1) Api::ClientApplicationsController GET index assigns all client_applications as #client_applications
Failure/Error: response.should be_success
expected success? to return true, got false
And the corresponding server call from the rails log:
Processing by Api::ClientApplicationsController#index as JSON
Parameters: {"api_version"=>1}
Rendered text template (0.0ms)
Filter chain halted as #<OAuth::Controllers::ApplicationControllerMethods::Filter:0x007f85a51a8858 #options={:interactive=>false, :strategies=>:two_legged}, #strategies=[:two_legged]> rendered or redirected
Completed 401 Unauthorized in 15ms (Views: 14.1ms | ActiveRecord: 0.0ms)
(0.2ms) ROLLBACK
I just can't figure out why it's not working :/ Am I making an obvious mistake?
If you'd like to test it in a request spec and actually need to test without stubbing, you can build an OAuth consumer and sign a request like this:
#access_token = FactoryGirl.create :access_token
#consumer = OAuth::Consumer.new(#access_token.app.key, #access_token.app.secret, :site => "http://www.example.com/")
#path = "/path/to/request"
#request = #consumer.create_signed_request(:get, #path, OAuth::AccessToken.new(#consumer, #access_token.token, #access_token.secret))
get #path, nil, { 'HTTP_AUTHORIZATION' => #request.get_fields('authorization').first }
I would take a look as to how the Omniauth test helpers work, specifically these files: https://github.com/intridea/omniauth/tree/master/lib/omniauth/test. See their wiki page on integration testing for ideas of how this is set up. I realize that you're building a provider, not a client, but this may be a good starting point. Also, as some of the commenters have already said, I don't know if you can do this with a controller test; you may need a request or integration test to fully simulate the rack environment.
Turns out that the best way to test my controller was the simplest as well.

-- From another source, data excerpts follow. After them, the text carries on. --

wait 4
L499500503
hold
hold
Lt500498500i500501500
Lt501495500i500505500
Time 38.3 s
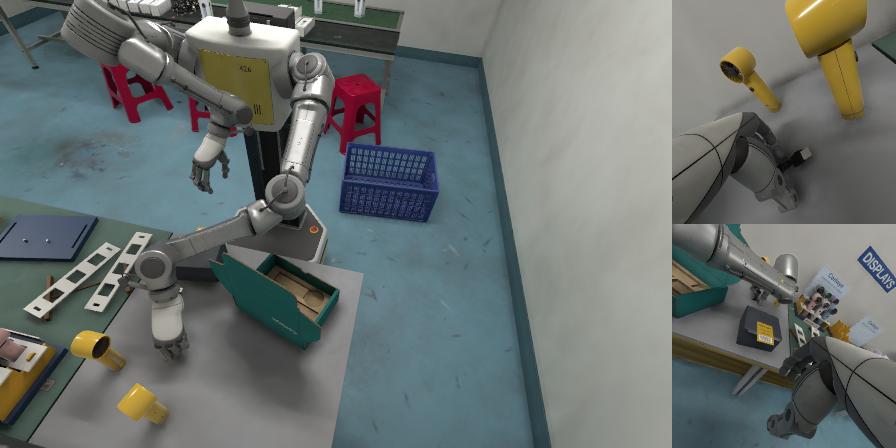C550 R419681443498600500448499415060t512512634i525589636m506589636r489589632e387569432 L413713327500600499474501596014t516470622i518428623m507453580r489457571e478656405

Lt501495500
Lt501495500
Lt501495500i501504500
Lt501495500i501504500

Instead of trying to sign each test so the controller gets the right information (something that indeed does belong in a request spec not a controller spec), I figured out that I could just give the controller the information it needed manually.
To do this, I simply had to stub 2 methods:
fixtures :client_applications
before(:each) do
#client_application1 = client_applications(:client_application1)
Api::ClientApplicationsController::Authenticator.any_instance.stub(:allow?).and_return(true)
controller.stub(:client_application).and_return(#client_application1)
end
Stubbing the allow? method caused the rack auth to be fooled into thinking it was authenticated. allow? also set the client_application based on the credentials though, so I had to stub that as well. Now that the auth is out of the way, I can test my controller properly.